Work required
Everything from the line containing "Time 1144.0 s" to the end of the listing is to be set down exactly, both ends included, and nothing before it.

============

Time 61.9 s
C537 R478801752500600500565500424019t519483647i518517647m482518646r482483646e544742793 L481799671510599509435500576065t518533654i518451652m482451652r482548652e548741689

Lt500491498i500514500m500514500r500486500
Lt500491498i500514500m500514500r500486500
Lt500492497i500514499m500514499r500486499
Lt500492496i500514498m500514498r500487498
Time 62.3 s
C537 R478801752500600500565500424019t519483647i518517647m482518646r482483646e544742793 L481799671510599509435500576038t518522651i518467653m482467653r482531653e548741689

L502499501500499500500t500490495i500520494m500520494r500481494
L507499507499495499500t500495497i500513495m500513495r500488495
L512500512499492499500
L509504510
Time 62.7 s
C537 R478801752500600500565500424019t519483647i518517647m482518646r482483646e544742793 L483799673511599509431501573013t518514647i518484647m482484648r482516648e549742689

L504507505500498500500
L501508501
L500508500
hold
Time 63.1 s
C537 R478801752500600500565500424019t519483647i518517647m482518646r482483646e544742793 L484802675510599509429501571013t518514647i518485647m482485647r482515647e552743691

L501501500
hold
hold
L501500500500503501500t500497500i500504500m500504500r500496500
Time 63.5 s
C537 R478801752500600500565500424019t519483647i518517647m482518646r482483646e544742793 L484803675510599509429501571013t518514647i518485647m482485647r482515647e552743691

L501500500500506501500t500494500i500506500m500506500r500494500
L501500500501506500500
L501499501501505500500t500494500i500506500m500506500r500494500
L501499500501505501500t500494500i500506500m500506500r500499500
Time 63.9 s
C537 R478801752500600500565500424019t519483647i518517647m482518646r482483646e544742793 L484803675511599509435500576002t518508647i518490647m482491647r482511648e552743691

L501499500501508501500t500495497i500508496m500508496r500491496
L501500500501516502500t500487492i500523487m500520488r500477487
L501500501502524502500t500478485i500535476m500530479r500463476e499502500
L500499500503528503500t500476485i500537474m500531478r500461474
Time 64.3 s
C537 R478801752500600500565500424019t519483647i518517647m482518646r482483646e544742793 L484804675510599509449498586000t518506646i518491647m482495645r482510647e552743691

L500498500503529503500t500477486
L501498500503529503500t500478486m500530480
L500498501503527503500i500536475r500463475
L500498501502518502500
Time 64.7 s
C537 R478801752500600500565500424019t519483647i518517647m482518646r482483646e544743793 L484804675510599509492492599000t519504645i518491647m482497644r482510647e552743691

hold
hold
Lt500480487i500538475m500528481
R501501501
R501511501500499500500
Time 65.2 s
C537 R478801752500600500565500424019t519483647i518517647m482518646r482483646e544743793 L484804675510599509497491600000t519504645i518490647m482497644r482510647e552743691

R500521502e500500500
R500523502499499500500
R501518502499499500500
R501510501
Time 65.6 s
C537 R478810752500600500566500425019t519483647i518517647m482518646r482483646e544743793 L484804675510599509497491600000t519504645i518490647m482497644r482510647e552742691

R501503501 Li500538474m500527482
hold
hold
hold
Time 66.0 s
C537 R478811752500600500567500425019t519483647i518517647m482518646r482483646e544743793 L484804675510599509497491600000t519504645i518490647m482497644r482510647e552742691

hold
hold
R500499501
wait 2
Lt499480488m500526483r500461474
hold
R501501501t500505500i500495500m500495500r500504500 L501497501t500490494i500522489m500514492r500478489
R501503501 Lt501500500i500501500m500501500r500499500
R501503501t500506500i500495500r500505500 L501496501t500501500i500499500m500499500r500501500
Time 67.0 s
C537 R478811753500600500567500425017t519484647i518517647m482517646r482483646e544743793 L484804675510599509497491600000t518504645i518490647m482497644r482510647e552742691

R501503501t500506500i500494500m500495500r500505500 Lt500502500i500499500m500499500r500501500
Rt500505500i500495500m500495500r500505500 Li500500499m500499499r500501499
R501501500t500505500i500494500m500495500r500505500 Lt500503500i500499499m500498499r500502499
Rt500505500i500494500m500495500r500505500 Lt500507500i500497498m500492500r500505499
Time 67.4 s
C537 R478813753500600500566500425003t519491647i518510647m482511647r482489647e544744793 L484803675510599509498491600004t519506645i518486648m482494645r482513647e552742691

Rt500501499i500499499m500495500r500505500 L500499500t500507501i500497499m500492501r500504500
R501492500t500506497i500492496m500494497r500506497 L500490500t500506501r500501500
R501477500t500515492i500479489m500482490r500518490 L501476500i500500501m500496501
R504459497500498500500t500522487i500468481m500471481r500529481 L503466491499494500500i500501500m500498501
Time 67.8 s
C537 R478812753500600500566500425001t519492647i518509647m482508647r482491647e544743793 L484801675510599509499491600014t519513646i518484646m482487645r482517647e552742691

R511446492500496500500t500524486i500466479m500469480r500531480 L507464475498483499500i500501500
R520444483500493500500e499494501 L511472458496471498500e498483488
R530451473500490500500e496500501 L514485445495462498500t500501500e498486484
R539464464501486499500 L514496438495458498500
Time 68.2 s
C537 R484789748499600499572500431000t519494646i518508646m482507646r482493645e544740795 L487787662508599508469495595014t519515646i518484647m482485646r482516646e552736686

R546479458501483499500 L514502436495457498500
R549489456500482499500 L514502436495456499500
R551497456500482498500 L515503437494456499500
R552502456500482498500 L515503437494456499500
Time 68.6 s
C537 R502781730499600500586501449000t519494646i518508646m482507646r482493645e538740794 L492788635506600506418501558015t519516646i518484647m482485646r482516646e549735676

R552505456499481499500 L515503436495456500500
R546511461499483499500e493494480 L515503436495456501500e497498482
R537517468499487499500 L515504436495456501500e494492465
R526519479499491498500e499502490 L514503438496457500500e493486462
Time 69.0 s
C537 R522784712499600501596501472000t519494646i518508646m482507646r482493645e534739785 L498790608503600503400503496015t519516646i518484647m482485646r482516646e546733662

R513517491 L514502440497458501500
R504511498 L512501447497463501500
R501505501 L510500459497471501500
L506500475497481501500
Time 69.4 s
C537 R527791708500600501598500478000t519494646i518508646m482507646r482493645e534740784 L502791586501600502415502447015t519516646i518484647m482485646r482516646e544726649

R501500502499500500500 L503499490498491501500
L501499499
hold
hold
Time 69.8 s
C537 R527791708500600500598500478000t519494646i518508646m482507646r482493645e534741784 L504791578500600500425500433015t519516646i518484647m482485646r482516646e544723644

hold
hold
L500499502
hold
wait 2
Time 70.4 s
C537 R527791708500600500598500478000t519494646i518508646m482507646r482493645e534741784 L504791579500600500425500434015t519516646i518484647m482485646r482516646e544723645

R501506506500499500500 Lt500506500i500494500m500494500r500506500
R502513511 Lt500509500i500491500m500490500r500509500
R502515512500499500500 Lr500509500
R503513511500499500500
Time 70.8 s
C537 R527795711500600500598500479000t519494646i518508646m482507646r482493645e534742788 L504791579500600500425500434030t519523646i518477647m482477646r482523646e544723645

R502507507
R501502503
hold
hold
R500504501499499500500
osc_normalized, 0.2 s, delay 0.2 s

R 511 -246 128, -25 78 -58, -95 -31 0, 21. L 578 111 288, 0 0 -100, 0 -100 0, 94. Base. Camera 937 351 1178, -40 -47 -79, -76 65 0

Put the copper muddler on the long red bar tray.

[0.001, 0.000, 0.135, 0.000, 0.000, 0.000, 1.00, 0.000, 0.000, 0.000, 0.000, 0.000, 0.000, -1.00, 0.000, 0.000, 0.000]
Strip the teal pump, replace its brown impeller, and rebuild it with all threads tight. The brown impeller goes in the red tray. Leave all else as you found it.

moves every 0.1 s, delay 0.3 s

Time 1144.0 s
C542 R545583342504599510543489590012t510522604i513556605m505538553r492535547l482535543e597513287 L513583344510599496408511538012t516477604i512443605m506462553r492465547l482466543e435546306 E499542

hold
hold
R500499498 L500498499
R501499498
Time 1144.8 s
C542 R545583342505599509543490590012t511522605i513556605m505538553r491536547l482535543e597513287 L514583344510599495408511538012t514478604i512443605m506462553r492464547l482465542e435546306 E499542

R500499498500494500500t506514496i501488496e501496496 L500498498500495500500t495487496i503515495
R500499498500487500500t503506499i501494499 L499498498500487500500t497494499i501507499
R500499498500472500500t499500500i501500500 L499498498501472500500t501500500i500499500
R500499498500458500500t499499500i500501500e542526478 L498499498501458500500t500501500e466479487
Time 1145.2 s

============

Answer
Time 1144.0 s
C542 R545583342504599510543489590012t510522604i513556605m505538553r492535547l482535543e597513287 L513583344510599496408511538012t516477604i512443605m506462553r492465547l482466543e435546306 E499542

hold
hold
R500499498 L500498499
R501499498
Time 1144.8 s
C542 R545583342505599509543490590012t511522605i513556605m505538553r491536547l482535543e597513287 L514583344510599495408511538012t514478604i512443605m506462553r492464547l482465542e435546306 E499542

R500499498500494500500t506514496i501488496e501496496 L500498498500495500500t495487496i503515495
R500499498500487500500t503506499i501494499 L499498498500487500500t497494499i501507499
R500499498500472500500t499500500i501500500 L499498498501472500500t501500500i500499500
R500499498500458500500t499499500i500501500e542526478 L498499498501458500500t500501500e466479487
Time 1145.2 s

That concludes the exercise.